State Representative Kurt Daudt co-founds nonprofit to build orphan rescue centers in Kenya
By Rachel Kytonen
Even though the kids have lost their parents, are struggling to survive and barely have any material possessions, one thing they do have is hope—thanks to the hard work of those behind Project 24.
Project 24 is a nonproject organization founded five years ago behind the leadership of Rev. Bernhard Seter.
Together with Rev. Seter, five men founded the organization whose goal is to build 24 orphan rescue centers in Kenya, located in east Africa, near Kenyan Lutheran churches or schools, and provide scholarships for orphans.
Kurt Daudt of Crown, who is also State Representative for District 17A, was one of those who founded Project 24. Daudt recently returned from a 12-day trip to Kenya to see the results of the efforts that began in late 2006.
Daudt explained that in the last four-and-a-half years, Project 24 has raised over $1 million to build orphan rescue centers in Kenya. Currently six rescue centers are open with students in them; four are under construction; and two are in the planning stages.
“Project 24 really prides itself on the fact that 100 percent of funds raised goes toward bricks and mortar in Kenya,” Daudt explained. “There is not one penny for overhead. All we do is build orphan rescue centers.”
Project 24 has partnered with 1001 Orphans for their vision. 1001 Orphans, through The Lutheran Church Missouri Synod, has a special emphasis on orphans and disadvantaged children living in Kenya. They hope the Kenya program is so successful that 1001 Orphans can expand into other regions of the world.
The Evangelical Lutheran Church in Kenya (ELCK) owns and operates the rescue centers in Kenya, and do it with funding provided through 1001 Orphans.

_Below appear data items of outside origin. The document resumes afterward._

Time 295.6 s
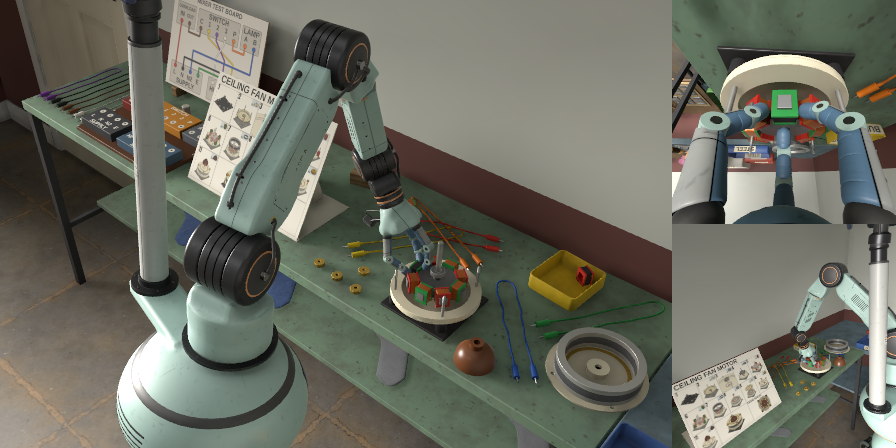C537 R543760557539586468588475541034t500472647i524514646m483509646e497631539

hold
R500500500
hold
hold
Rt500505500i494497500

Daudt explained the orphan rescue centers are built with a school, or they are built near an already up and running school. The smaller rescue centers hold approximately 22 children, with the larger ones holding 60 to 65.
“It was very neat to return to Kenya and see the progress that has been made since launching Project 24,” Daudt said. “It has gone beyond what we thought we could accomplish. People have been really responsive to what we are doing and it’s neat to be a part of it.”
According to 1001 Orphans, about 1.4 million children in Kenya are orphaned by AIDS, and an estimated 8 percent of Kenyan adults are living with HIV. Poverty (65 percent live on less than $1 per day), drought (three years) and negative attitudes among communities exacerbate the orphans’ situations. Most drop out of school because they cannot pay the country’s mandatory tuition and are forced into child labor or sexual exploitation.
Although a majority of the children in the orphan rescue centers have lost their parents to AIDS or malaria, Daudt explained, they still have family in the country.
“The children in the rescue centers still have extended family, and brothers and sisters, but the families can’t afford to raise the children,” Daudt said. “The children will go home and visit with them on weekends and holidays. But during the week the rescue centers provide them with a roof over their head, three meals per day and access to school and education.”
While in Kenya, Daudt and his travel partners stayed in guest homes, tents, hotels, and more. Most of their time was spent visiting and touring the orphan rescue centers.
“When you go to Kenya and see how these people live, you really see that these kids live with nothing,” Daudt said. “We get so wrapped up in our day-to-day lives and we often take things for granted. But it’s amazing because even though the kids don’t have much, they are always smiling and happy. When they get things like a new pair of shoes or a new school book, their faces just light up.”
The group also managed to spend one day on a safari through the Samburu National Reserve and saw a plethora of animals such as lions, gazelles, ostriches, jackals, wart hogs and hippos.
Daudt explained the road conditions in Kenya are not very good, and most of the roads are dirt roads. He said the group flew when they could around Kenya, but also had to travel by vehicle. One day they spent six hours in a vehicle. During an excursion, it took them over two hours to travel 50 kilometers.
“The road conditions are so bad, and mostly dirt,” Daudt said. “During one excursion, we took a shortcut through the Samburu National Reserve and got stuck seven times.”
Daudt first met Rev. Seter when he was asked to serve on a national board for the Missouri Synod. He met Rev. Seter in 2005 during a conference in St. Louis.
“Rev. Seter and I shared a cab to the convention center, and our cab driver was from Kenya,” Daudt said. “The next 20 minutes I listened to Rev. Seter and the cab driver talk about Kenya. Rev. Seter and I became fast friends and stayed in touch. We started talking about what we could do for Kenya and learned we shared the same visions.”
Daudt mentioned a new facility for 50 children can be built in Kenya for about $40,000. A sponsorship of $400 a year covers the needs (food, clothing, medicine, schooling) of one child at the orphanage. Sponsorship information can be found at www.lcms.org/1001.
“Serving in our state Legislature is fun and rewarding and we can make a difference, but it’s not much compared to what we can do for the children of Kenya,” Daudt said. “We really make a difference in the lives of hundreds of children in Kenya, and through Project 24 we are able to provide them with some of their basic needs like a roof over their head and education.”